THUCYDIDE, Histoire de la Guerre du Péloponnèse VI, 15-16

THUCYDIDE, Histoire de la Guerre du Péloponnèse VI, 15-16
Discours d’Alcibiade pour justifier ses dépenses excessives
XV. . Le plus grand nombre des Athéniens présents à l’assemblée demandait la guerre et ne
voulait pas que le décret fût retiré. Quelques-uns étaient de l’avis contraire. Alcibiade mettait la
plus grande chaleur à faire confirmer l’expédition. Opposé dans toutes les questions politiques à
Nicias, il avait à cœur de le contredire dans celle-ci, parce que ce général venait de le désigner
d’une manière offensante ; mais surtout il brûlait de commander. Il espérait conquérir la Sicile
et Carthage, et, favorisé de la fortune, augmenter ses richesses et sa gloire. En grand crédit
auprès de ses concitoyens, ses fantaisies, l’entretien de ses chevaux et toutes ses autres dépenses
étaient au-dessus de ses facultés. Ce fut ce qui, dans la suite, ne contribua pas faiblement à la
perte de la république. Bien des gens virent avec crainte l’excès de son faste et les délices de sa
table, qui ne s’accordaient pas mieux que ses pensées ambitieuses avec les maximes de la
république : ils crurent qu’il aspirait à la tyrannie , et il devint l’objet de leur haine.
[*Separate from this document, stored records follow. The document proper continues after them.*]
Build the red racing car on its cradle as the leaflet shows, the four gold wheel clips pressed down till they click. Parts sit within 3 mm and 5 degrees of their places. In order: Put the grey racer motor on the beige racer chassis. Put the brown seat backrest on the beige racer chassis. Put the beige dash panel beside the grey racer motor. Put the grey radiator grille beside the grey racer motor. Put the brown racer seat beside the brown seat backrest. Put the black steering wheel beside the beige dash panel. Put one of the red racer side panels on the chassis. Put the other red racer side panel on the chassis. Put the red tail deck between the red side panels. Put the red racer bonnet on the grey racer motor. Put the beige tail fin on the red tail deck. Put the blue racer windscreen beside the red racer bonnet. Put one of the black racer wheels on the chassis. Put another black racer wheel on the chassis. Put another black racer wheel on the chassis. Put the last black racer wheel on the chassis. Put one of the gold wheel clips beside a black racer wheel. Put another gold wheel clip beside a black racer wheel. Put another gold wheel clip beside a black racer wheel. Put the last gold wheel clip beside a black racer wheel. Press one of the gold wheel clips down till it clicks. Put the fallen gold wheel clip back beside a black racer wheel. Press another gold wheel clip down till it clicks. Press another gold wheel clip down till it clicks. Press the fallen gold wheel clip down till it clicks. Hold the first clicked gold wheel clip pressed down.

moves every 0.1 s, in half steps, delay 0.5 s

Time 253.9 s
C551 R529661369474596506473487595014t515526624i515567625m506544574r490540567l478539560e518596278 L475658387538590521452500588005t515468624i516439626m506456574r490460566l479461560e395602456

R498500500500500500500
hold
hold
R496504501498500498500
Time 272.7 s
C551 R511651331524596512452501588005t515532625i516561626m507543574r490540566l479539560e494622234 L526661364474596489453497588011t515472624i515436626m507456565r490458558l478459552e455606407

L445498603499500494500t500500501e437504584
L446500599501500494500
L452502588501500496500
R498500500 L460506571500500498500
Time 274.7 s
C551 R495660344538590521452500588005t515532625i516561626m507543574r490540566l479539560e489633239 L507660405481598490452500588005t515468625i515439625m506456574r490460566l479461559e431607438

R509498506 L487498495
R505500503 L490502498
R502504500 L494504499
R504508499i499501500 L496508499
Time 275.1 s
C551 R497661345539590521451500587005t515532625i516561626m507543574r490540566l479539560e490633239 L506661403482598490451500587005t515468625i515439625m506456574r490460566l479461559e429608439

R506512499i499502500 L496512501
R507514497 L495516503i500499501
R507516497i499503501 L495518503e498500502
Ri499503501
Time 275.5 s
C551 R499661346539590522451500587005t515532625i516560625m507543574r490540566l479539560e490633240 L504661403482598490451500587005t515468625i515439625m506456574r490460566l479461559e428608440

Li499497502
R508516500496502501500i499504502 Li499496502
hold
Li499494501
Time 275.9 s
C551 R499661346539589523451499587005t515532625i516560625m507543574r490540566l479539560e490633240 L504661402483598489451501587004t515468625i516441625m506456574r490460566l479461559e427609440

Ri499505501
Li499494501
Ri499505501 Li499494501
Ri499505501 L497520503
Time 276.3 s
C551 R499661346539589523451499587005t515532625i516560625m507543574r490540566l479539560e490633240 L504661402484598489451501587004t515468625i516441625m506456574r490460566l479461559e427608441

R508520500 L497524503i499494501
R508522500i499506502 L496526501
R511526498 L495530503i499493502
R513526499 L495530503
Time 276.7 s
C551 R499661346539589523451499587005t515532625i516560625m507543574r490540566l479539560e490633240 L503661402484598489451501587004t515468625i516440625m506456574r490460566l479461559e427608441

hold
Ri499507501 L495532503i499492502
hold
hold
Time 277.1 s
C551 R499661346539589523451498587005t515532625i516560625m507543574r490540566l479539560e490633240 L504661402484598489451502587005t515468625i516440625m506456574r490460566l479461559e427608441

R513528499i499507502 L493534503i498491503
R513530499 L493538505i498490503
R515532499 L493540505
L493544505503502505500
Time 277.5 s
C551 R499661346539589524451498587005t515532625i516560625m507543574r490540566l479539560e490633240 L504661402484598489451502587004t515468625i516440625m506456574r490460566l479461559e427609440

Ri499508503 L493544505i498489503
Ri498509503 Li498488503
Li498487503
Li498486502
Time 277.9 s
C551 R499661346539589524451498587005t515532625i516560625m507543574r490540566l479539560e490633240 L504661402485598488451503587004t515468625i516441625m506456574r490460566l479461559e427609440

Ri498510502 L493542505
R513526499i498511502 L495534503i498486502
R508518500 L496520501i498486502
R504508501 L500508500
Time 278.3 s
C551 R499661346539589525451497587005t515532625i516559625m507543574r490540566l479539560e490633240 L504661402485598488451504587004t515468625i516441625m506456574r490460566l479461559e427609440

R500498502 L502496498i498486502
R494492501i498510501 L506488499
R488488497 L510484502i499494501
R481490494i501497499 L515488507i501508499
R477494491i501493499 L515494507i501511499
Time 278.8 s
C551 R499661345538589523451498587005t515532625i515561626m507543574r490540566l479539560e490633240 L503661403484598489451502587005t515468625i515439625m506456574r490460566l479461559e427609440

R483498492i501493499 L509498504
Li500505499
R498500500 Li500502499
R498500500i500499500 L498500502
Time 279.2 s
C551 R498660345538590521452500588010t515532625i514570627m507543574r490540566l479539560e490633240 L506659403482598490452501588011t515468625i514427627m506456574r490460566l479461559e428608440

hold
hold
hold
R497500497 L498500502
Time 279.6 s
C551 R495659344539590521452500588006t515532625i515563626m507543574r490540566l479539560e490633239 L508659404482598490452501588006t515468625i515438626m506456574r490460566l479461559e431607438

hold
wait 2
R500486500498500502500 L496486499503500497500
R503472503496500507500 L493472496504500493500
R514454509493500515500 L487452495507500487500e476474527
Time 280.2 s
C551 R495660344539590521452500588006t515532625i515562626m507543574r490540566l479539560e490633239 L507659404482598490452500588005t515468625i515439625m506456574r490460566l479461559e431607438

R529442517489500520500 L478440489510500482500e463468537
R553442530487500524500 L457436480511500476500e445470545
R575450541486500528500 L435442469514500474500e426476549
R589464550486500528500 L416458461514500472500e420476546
Homme
public, il avait imprimé une grande force aux armées; mais on n’en était pas moins choqué de
sa conduite comme homme privé ; on commit à d’autres les affaires , et en peu de temps on
perdit l’ état.
Il s’avança au milieu de l’assemblée, et parla de la sorte aux Athéniens:
XVI. « Le commandement me convient mieux qu’à d’autres, et je crois en être digne. Il faut
bien, Athéniens, que je commence par là, quand je me vois attaqué par Nicias. Ce qui me rend
fameux répand de la gloire sur mes ancêtres et sur moi-même et tourne à l’avantage de la
patrie. En effet, les Grecs étonnés de la magnificence dont j’ai brillé dans les fêtes d’Olympie,
se sont exagéré la puissance d’Athènes, eux qui se flattaient auparavant qu’elle était abattue par
la guerre. J’ai lancé jusqu’à sept chars dans la carrière, ce qu’aucun particulier n’avait jamais
fait ; j’ai remporté le premier prix, le second et le quatrième, et j’ai déployé partout une
munificence digne de ma victoire. La loi rend elle-même ce faste glorieux, et la pompe qu’on
déploie en ces occasions inspire une grande idée des forces de l’état.